Two disk-safety hardening fixes for the CAS segment ring, surfaced while stress-testing the margin assumptions behind #11222 (the disk-derived capacity work). Both matter more as that PR ships: larger rings mean far more rotations, so more chances to crash inside the rotation window and more traffic through the free-space guard.
What changed
- The rotation free-space check now scales with the incoming artifact. Previously it demanded a fixed
MAX_SEGMENT_BYTES * SEGMENT_FREE_SPACE_MARGIN (1 GiB) no matter what was about to be written. The required bytes are now max(MAX_SEGMENT_BYTES, incoming_size) * SEGMENT_FREE_SPACE_MARGIN. Behavior is bit-for-bit identical for artifacts ≤ 512 MiB.
- Startup sweep for orphaned segment files.
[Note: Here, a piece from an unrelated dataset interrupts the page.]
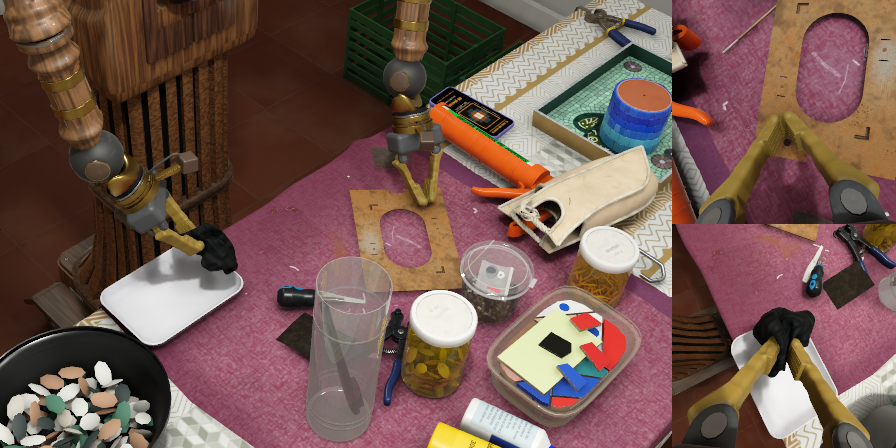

Store::sweep_orphaned_segments runs once at startup (after Store::open, before any traffic): it lists data_dir/segments/, and every .seg file not referenced by the persisted ring state is routed through the existing evict_segment path. A failed sweep logs a warning and does not block startup.
Root causes
Oversized artifacts under-provisioned the guard. Rotation triggers when current_size + incoming > MAX_SEGMENT_BYTES, and then the whole incoming artifact is appended into the fresh segment — segment files can legitimately exceed 512 MiB (e.g. a 2 GiB replication body, MAX_REPLICATION_BODY_BYTES). The rotation check is the only free-space checkpoint (appends between rotations are unchecked), so a 2 GiB append could pass a 1 GiB guard and hit raw ENOSPC mid-append — made worse by the fact that during append_to_segment the artifact’s bytes transiently exist twice when the tmp dir shares the filesystem (the staged source is deleted only after the copy completes). The fix keeps the same 2× proportionality the margin has always encoded: one width for the new segment’s guaranteed growth, one width of slack for unchecked co-writers.
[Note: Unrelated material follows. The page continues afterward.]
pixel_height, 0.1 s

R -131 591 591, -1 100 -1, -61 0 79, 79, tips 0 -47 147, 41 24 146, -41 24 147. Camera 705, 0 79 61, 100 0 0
Crash-window orphans had no reclamation path. Rotation is deliberately ordered for crash consistency: persist ring state without the evicted segment → append → commit metadata → unlink the evicted file. The safe direction of that ordering means a crash (or an error return) between the state save and the unlink strands the segment file — and the manifests and index entries of every artifact inside it — with nothing referencing them and no code path that will ever clean them up. Each such event leaks up to a segment’s worth of disk permanently. The repo had no startup sweep of the segments directory at all.
Why this shape
- The sweep reuses
evict_segment rather than just unlinking files: that path already (atomically, with the tested batch logic) deletes the stranded manifests, the namespace and segment index entries, and the cached FD handle — so the crash-window case cleans up metadata-consistently, never leaving manifests pointing at deleted bytes.
- It is safe by construction: it runs under the
DataDirLock writer lock (acquired before Store::open in app.rs), before any rotation can run, so it cannot race the legitimate “state references a segment whose file does not exist yet” window of a fresh rotation. The inverse direction (state entry without a file) is untouched, as is everything outside segments/ (blob files, RocksDB).
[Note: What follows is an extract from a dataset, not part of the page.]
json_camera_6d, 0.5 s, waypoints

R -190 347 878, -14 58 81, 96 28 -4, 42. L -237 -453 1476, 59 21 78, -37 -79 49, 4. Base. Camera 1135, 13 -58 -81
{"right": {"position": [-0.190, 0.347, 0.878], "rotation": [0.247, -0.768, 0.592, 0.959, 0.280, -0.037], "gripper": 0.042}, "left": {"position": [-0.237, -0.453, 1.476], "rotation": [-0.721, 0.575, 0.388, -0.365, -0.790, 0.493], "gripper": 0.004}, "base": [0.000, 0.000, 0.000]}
- The required-bytes computation is extracted as a pure function so the policy is unit-testable.
Rollout safety
Node-local only: no on-disk format, wire format, or replication protocol changes. Segment files are still reclaimed exclusively by unlink (the mmap SIGBUS invariant in kura/AGENTS.md is upheld). Mixed-version meshes are unaffected. For existing deployments the sweep is a no-op unless a node has accumulated orphans, in which case it frees disk on the next restart.
Validation
- New unit tests:
segment_rotation_requires_margin_for_oversized_artifacts — fixed floor for small/equal sizes, scaled requirement for oversized ones.
sweep_orphaned_segments_returns_zero_without_segments_dir — first-boot no-op.
sweep_orphaned_segments_removes_stray_files_and_keeps_live_segments — stray file deleted, live segment and its artifact untouched and still readable.
sweep_orphaned_segments_reclaims_crash_window_segment_and_metadata — simulates the exact crash window (ring state saved without the segment, file still on disk) and asserts both the file and the stranded manifest are reclaimed.
cargo test --lib — 238 passed, 0 failed; cargo clippy --all-targets -- -D warnings — clean; cargo fmt — no changes.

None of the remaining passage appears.